Now only Mr. Savada’s handwriting remained, offering some scribbled details of the recording, on the brown paper record sleeve. Mr. Savada placed the disc on the record player and dropped the needle down, filling the store with the music that Morty Savada lived for.
“This is what dad loved, this sound,” Mr. Savada said. “He always had a record on when he was here.” When he was here, Mr. Savada ran the shop himself. Actually, he stopped doing business two years ago when his health declined, but he often visited his beloved collection, which remained in the shop after he died at his home in Harrison, N.Y., on Feb. 11 at age 85.
Many die-hard collectors used to gather at Records Revisited to find obscure singles on those 10-inch disks that featured one song per side, and which Mr. Savada kept organized alphabetically and by style on white floor-to-ceiling shelves lining the walls and the many narrow aisles.
After the Krupa record, Mr. Savada unpacked another box and pulled out MGM record 10160-A. It was in fair to good condition and had a perky yellow label from which Mr. Savada read out loud: “Marion Hutton sings ‘My Brooklyn Love Song,’ from the R.K.O. picture ‘If You Knew Susie.’ Orchestra conducted by Sonny Burke.”
The song featured humorous lyrics delivered in exaggerated Brooklynese, culminating with the claim that a boy’s love for the Brooklyn Dodgers has diverted his concentration on his “goil.”

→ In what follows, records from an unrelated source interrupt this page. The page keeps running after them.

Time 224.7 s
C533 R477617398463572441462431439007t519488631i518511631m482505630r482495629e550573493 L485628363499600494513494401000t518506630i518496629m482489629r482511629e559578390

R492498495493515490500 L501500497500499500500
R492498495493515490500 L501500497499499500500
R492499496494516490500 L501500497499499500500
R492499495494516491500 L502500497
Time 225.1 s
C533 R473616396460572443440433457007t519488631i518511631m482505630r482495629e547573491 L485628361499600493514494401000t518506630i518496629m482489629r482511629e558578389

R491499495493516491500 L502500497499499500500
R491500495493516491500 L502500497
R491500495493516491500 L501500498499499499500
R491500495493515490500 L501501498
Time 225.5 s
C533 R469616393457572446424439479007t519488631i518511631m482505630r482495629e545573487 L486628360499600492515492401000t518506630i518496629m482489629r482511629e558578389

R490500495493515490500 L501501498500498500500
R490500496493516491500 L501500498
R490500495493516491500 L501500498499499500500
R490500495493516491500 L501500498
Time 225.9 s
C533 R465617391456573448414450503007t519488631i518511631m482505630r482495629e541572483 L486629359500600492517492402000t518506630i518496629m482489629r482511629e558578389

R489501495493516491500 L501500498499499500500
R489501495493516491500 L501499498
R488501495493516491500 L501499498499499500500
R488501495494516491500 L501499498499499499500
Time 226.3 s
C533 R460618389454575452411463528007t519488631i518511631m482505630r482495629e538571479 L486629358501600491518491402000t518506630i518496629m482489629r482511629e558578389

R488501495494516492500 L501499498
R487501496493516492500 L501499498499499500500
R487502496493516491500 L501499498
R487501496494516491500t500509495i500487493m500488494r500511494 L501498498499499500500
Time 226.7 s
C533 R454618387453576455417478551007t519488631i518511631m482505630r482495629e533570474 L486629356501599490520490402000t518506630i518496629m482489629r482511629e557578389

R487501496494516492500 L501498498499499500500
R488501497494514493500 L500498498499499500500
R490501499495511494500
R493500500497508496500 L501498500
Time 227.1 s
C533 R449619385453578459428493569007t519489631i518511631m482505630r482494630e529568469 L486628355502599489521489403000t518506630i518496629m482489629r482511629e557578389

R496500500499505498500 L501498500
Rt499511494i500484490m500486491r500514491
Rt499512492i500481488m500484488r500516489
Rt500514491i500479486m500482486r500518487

Mr. Savada did not use a computer to keep track of his records, opting instead for index cards filed in a tan metal cabinet. The cabinet was still there, and Elias Savada scooped up a bunch of loose business cards scattered on it. There were cards from WCBS radio, as well as WNYC, WGBH, and the BBC and Reader’s Digest. There were individual clients, including a business card from Carol Hemingway, who according to Mr. Savada’s notation on the card was “Ernest H’s daughter in law,” who, he also noted, bought a Dwight Fisk recording put onto a cassette by Mr. Savada, which sold for $10.
Elias Savada said that neither he nor his brother or sister had any urge to take over their father’s business. Still, Elias is something of an archivist — he is a consultant in the movie industry whose specialty is determining whether certain television shows and other material has fallen into the public domain.
He said that his father, always an avid record buff, ran the family’s apparel company, but that after acquiring a small collection of 60,000 records, he opened a record store and got out of the garment business, which was flagging anyway because of competition from importers.
The Syracuse University archivists couldn’t be more pleased with the obscure records arriving in numbered boxes. Not only is there a huge swing collection, but also recordings of country, blues, gospel, polka, folk and Broadway tunes. Suzanne Thorin, the university’s dean of libraries, said the truckloads of Mr. Savada’s records — at least, the tiny percentage sampled so far — has revealed fascinating auditory treasures, including Carl Sandburg reading his own poetry while accompanying himself on the guitar, and Hazel Scott, the pianist and singer. There are also many rare recordings preserved only on V-Disc records produced for American military personnel overseas in the 1940s.
Mr. Savada said that his father had a policy of never selling the last copy of a recording. “He was running a business, but he knew he had an important archive here and he had a responsibility to maintain it.”